Carlos Falchi: A Life In Hand-Made Leather & Exotic Skins

Editorial TeamEditorial Team
March 30th, 2015
9:00 AM

Brazilian leather goods designer Carlos Falchi passed away suddenly last week due to illness. Rising to fame for his patchwork leathers and exotics skins, Falchi’s hand-made items will live on without their founder, proving he was a true accessories icon to America’s most leather-savvy women.

Carlos Falchi literally reinvented the exotic skin and its use in leather goods. His luxurious patchwork designs were deemed unusual and unique for their initial time, the Seventies – sporting python, alligator or ostrich in collage-type fabric - often hand-painted.

Born in Brazil, Falchi migrated to the US as a young man. His fashion roots began in making hand-stitched leather clothing for musicians, a niche he picked up by charming the likes of Patti Smith, Miles Davis, and Mick Jagger at trendy New York bars in the Seventies. But it was a meeting with retail boss Geraldine Stutz at Henri Bendel that changed Falchi’s design course. While presenting his ready-to-wear collection to the retailer, Stutz advised Falchi to focus on handbags alone. And he listened.

Falchi’s bags went on to be carried by Saks Fifth Avenue, Bloomingdale’s and Henri Bendel. They continued to please the stars too, riding on the arm of Jacqueline Kennedy Onassis, Sharon Stone and Tina Turner. More recent Falchi fans, meanwhile, were Cate Blanchett, Mary J. Blige and Tina Fey.

The Eighties was the power decade for the Brazilian, when he created his most memorable item yet – the buffalo satchel. Coined “the most copied bag in the industry” by WWD at the time, Falchi’s aesthetic had been notably swept up by envious competitors and copycats. As none could perfect the bag like he, the satchel remained a Carlos Falchi manufacturing secret, and his biggest asset.

“I’ve developed a unique method of cutting the skins to emphasize their beauty and maximize their usability,” Falchi said, when describing the bag in 2012.

Moving forward to 2015, the Carlos Falchi appeal is unrelenting and unspecified. Sleek and structured or soft and slouchy, the clutches and handbags - all hand-painted by Falchi - transcend age and sub-cultures.

Urban rockers are drawn to the raised, rough edges of his alligator skin; while sophisticated socialites seek the smooth touch of ostrich skin and its map-like contours and shapes. And Americana bohemians pine for his fringed hobo bag.

Other key Falchi traits are a fetish for bold color, played down by the bags themselves, which are timelessly manufactured right out of New York.

A longtime member of the CFDA, the designer was - until his death - an avid supporter of Made in New York. Even after his financial struggles in the Nineties, which lead to a closure in 1997, Falchi held onto his New York manufacturing point-of-difference. In 2009, Falchi Holdings acquired the Carlos Falchi brand, reviving it again. Falchi was brought on as chief designer and creative director. Without giving in to the lure of cheap, off-shore manufacturing, Falchi had achieved his dream: to stay NY-made and be financially supported so he could go on designing as he wished.

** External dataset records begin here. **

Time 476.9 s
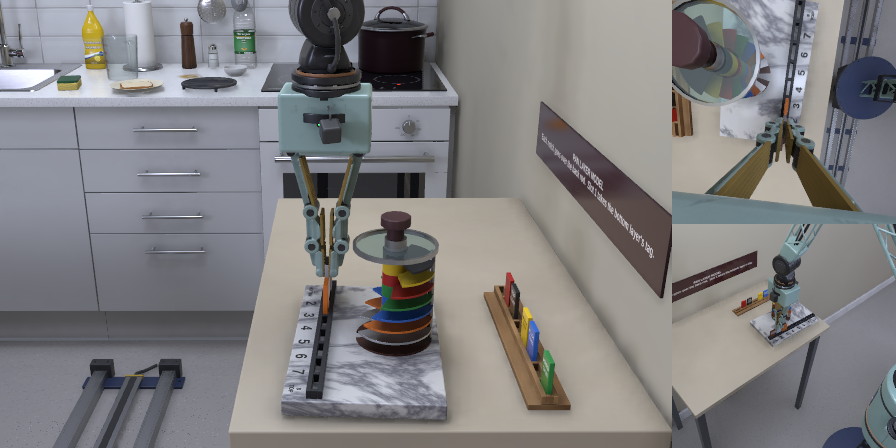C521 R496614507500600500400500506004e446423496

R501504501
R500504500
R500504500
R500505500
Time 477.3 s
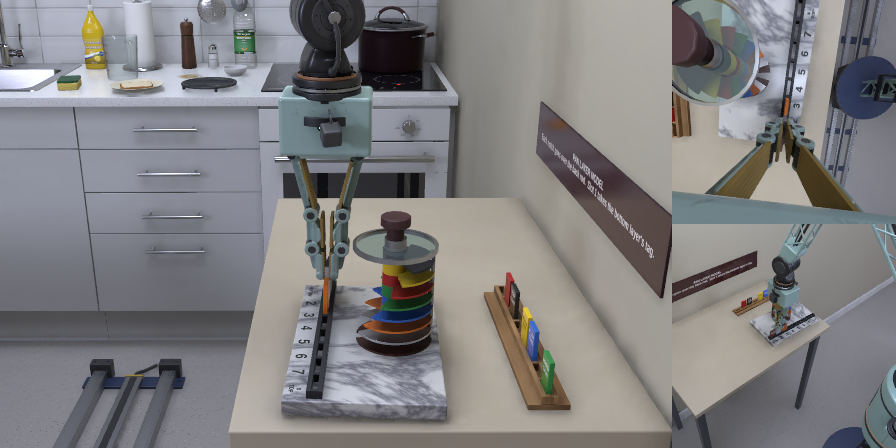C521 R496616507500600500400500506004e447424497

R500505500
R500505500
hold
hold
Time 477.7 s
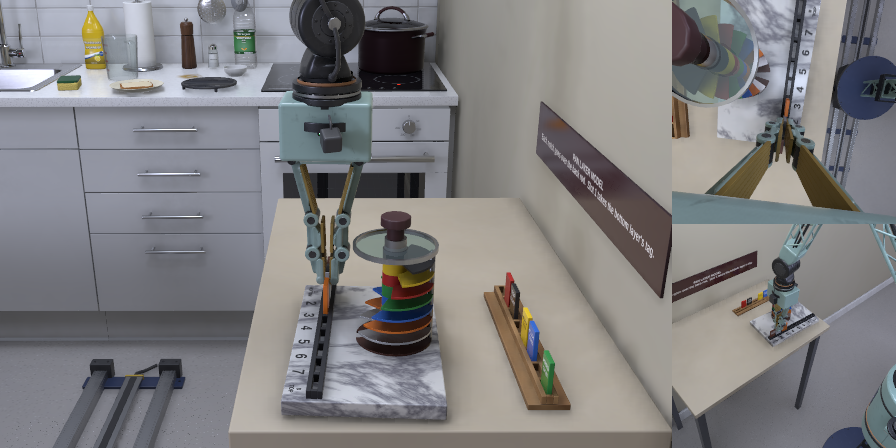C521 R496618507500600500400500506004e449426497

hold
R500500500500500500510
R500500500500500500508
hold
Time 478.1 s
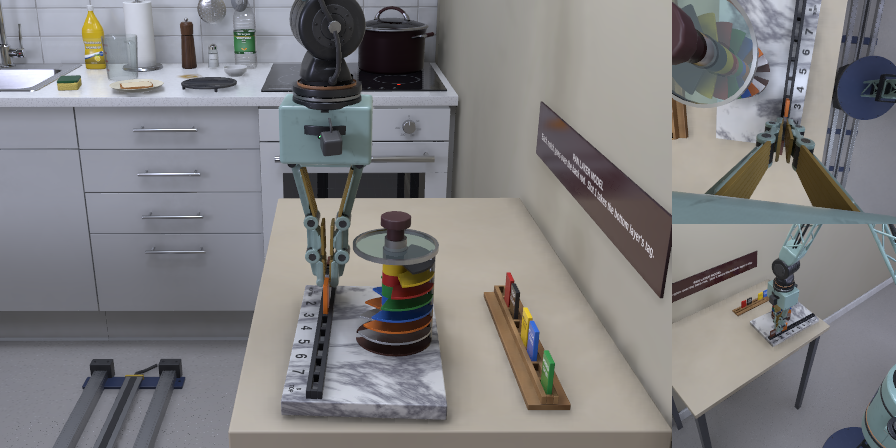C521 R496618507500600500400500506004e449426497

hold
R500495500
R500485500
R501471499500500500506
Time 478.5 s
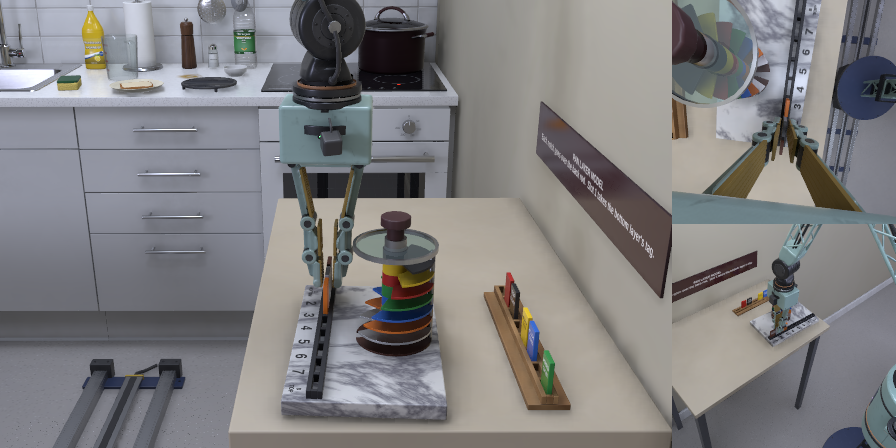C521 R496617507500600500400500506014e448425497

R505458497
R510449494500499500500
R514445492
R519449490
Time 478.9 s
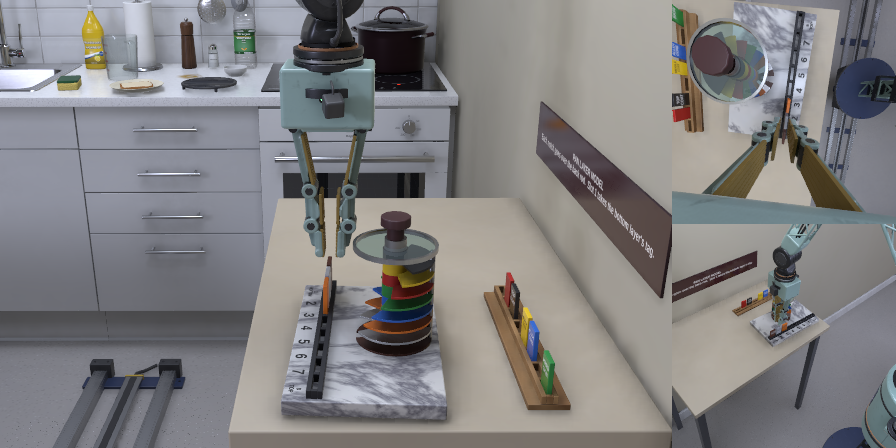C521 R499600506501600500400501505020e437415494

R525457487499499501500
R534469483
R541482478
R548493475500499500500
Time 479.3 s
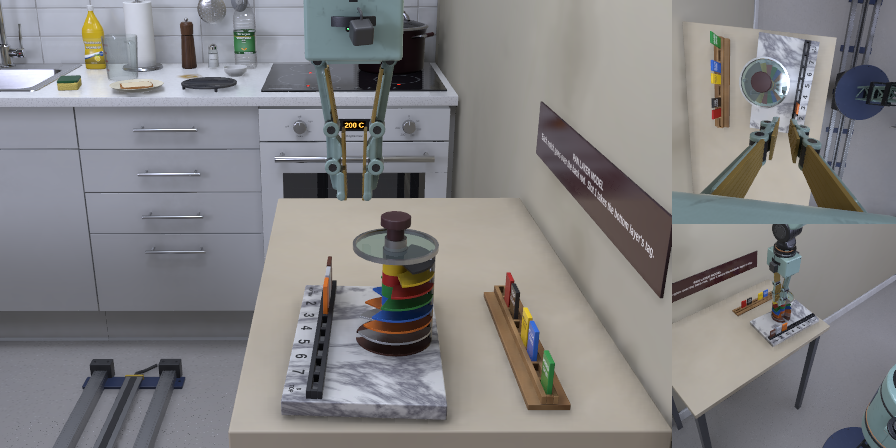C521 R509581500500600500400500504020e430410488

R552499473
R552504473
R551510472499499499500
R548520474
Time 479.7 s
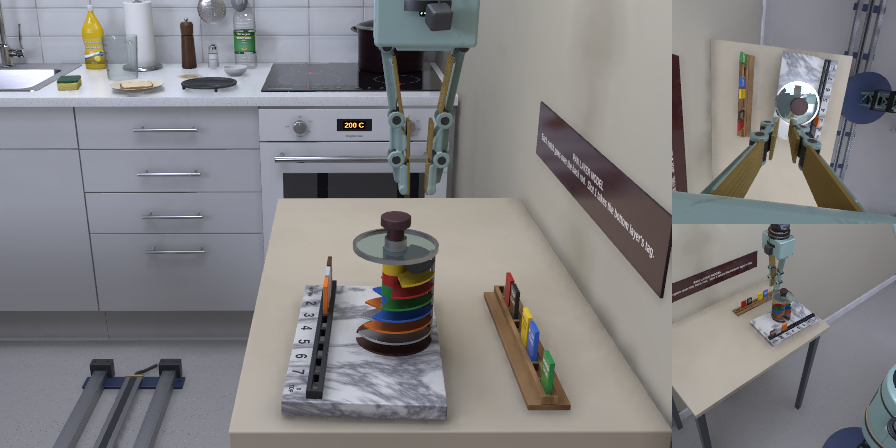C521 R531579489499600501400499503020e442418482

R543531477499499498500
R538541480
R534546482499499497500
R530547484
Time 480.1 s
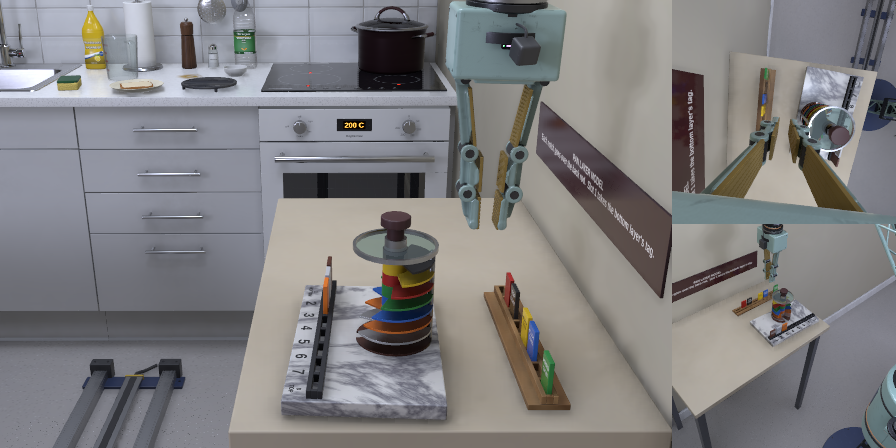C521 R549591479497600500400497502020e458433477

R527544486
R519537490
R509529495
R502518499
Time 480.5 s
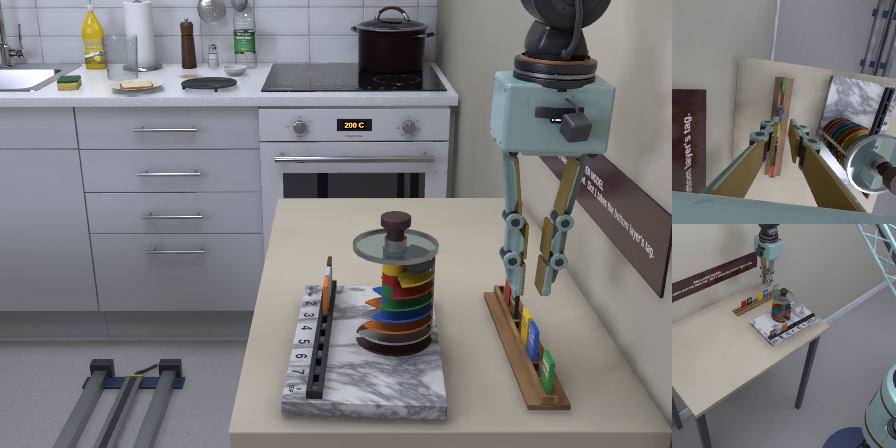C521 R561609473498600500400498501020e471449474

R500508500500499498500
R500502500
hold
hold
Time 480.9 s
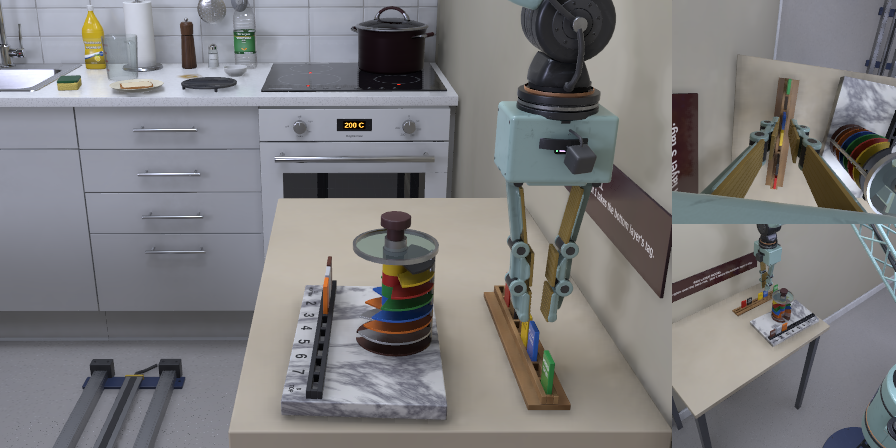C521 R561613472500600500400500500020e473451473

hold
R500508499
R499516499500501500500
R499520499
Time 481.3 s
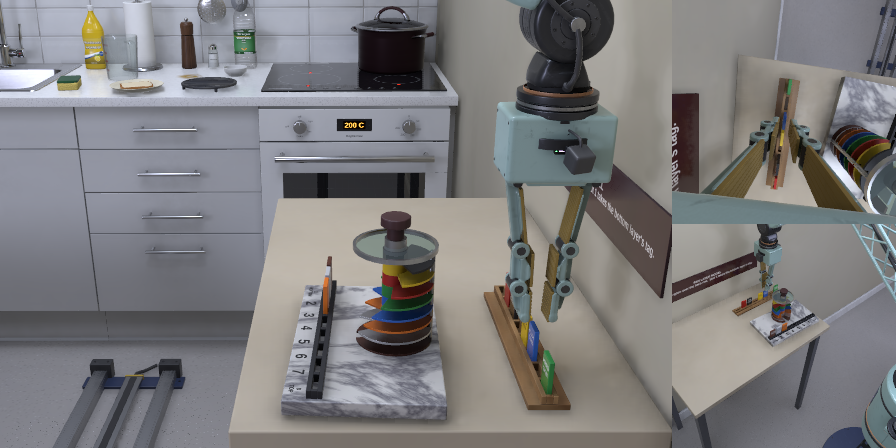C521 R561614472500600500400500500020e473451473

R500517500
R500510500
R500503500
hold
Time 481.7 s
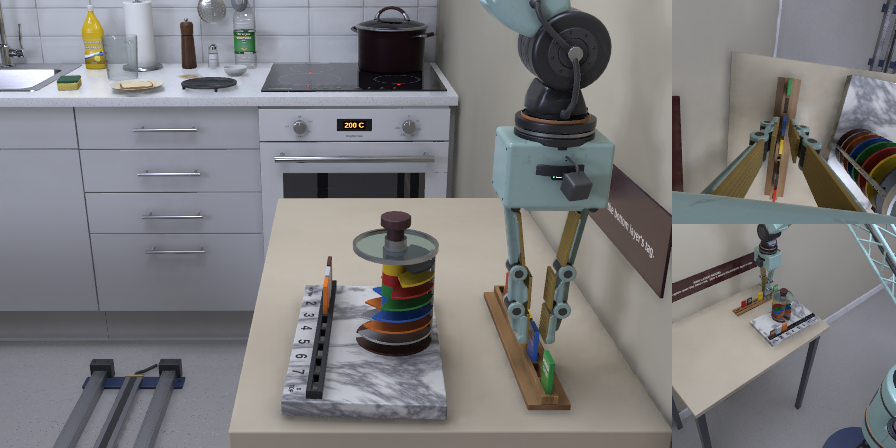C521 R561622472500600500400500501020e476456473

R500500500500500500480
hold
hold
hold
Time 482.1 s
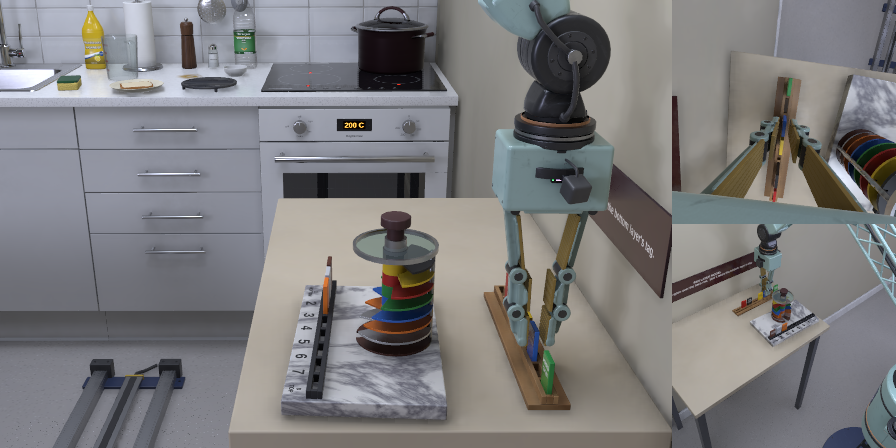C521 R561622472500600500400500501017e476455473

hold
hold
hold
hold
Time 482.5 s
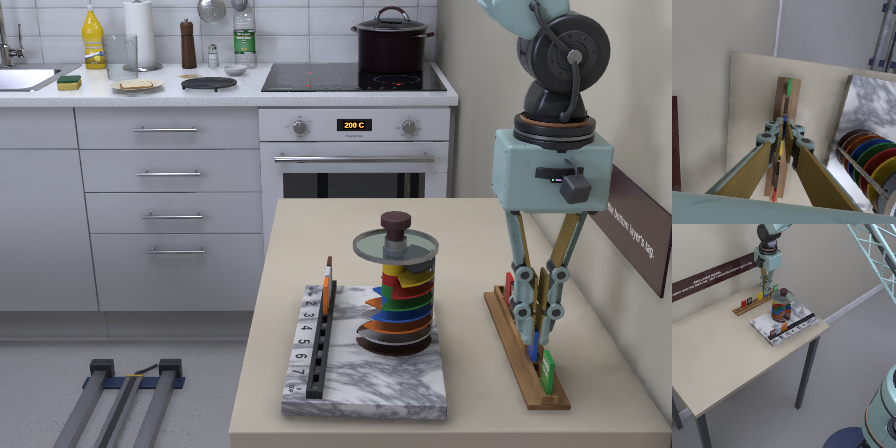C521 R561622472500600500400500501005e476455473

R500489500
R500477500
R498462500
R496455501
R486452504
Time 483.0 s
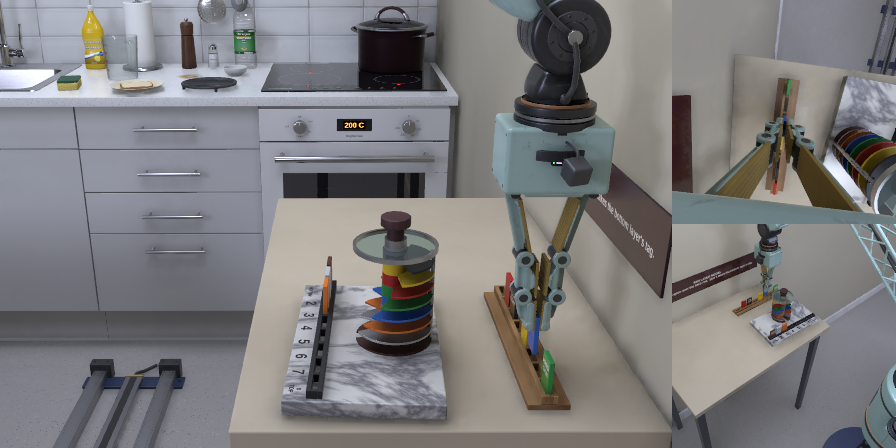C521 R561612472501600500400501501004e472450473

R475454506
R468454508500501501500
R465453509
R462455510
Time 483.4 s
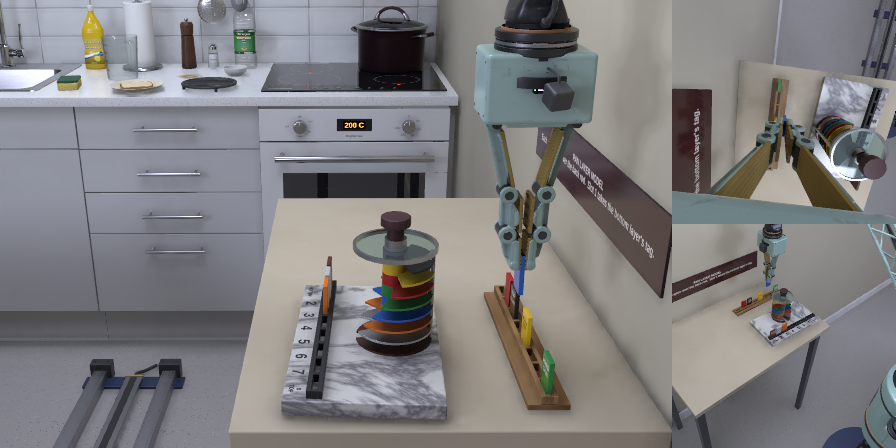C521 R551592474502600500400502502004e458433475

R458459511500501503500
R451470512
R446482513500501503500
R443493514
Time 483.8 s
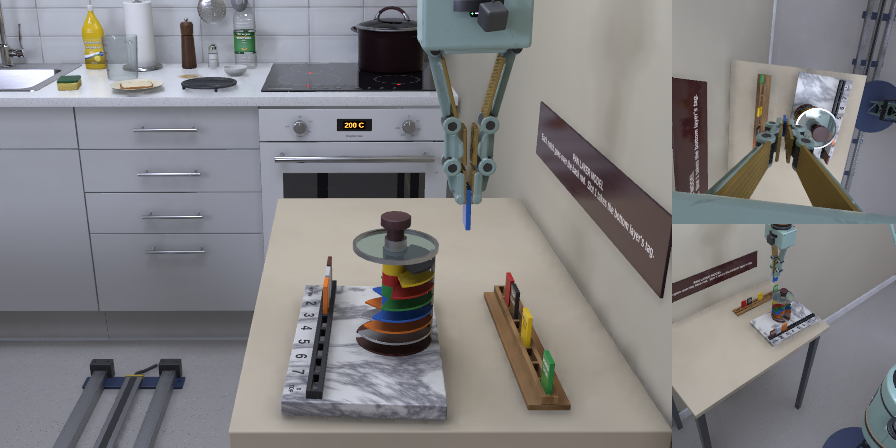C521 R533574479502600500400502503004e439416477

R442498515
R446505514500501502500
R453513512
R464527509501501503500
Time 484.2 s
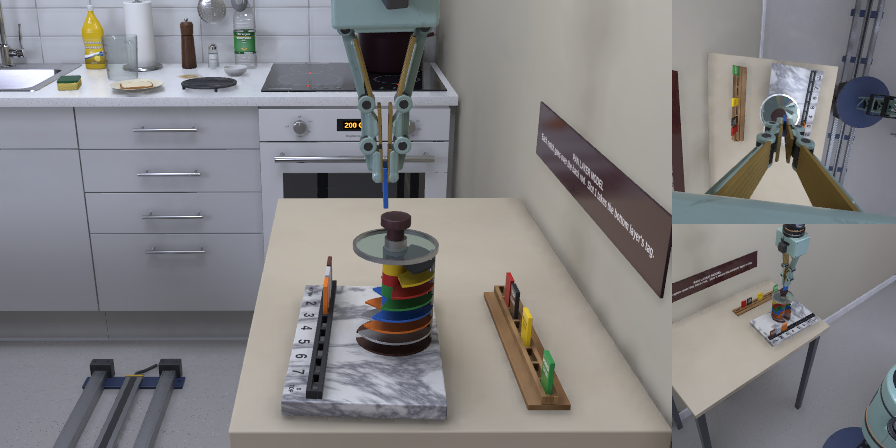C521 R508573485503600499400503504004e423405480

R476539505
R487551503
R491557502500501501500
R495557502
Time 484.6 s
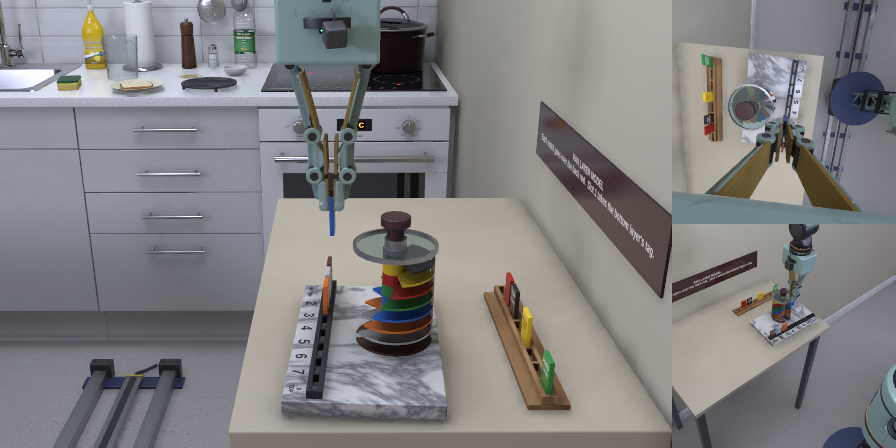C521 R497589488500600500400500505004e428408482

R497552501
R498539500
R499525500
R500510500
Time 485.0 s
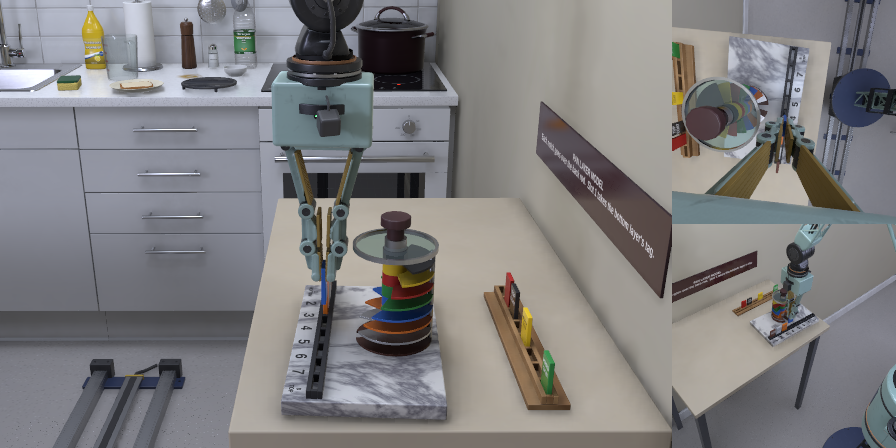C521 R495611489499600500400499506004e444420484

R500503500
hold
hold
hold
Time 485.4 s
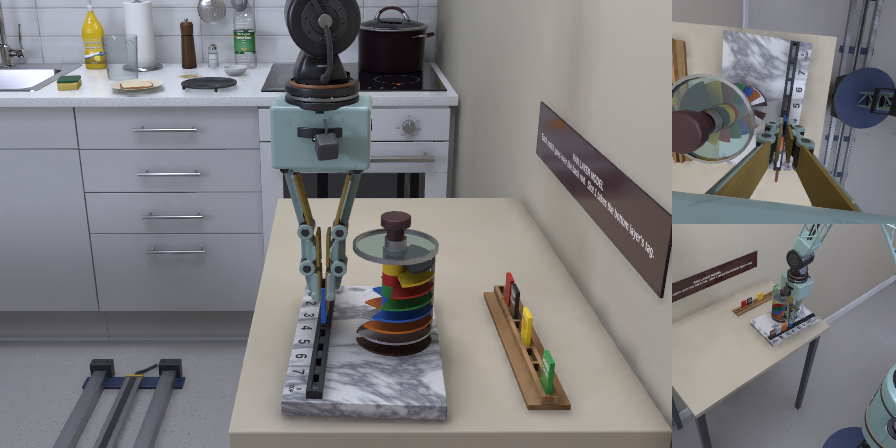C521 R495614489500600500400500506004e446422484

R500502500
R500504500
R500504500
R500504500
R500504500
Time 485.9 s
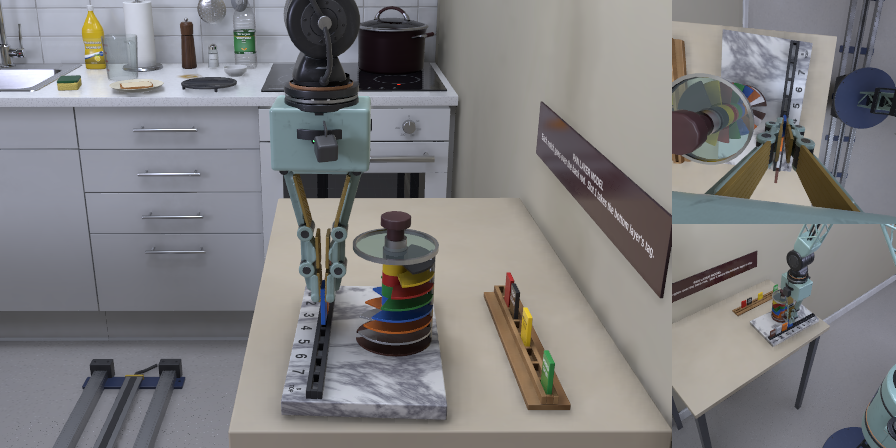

Established, Falchi was a financial support to many young designers in the past five years and participated as a mentor for winners of the Independent Handbag Designer Awards, for a number of seasons.

The Falchi business was unique too, in that was largely a family affair with wife, Missy and daughter, Kate both designing bags by hand in New York with their husband, and father.

Back in 2008, Purseblog visited the Carlos Falchi atelier and remarked on the close bond between the trio and the thought expressed in their designs: “Falchi works with his wife and raves about his daughters, one who is working with him now. His true love and devotion to his handbags is not only evident in the designs, but shows through after speaking with him for just a few minutes."

Inspired by Falchi's innovation with textiles and passion for leather and skins, it is Kate who will now steer the Carlos Falchi brand beyond 2015, now that her father is gone.

Carlos Falchi died Friday night at Duke University Hospital in Durham, N.C., following a short illness. He was 70 years old.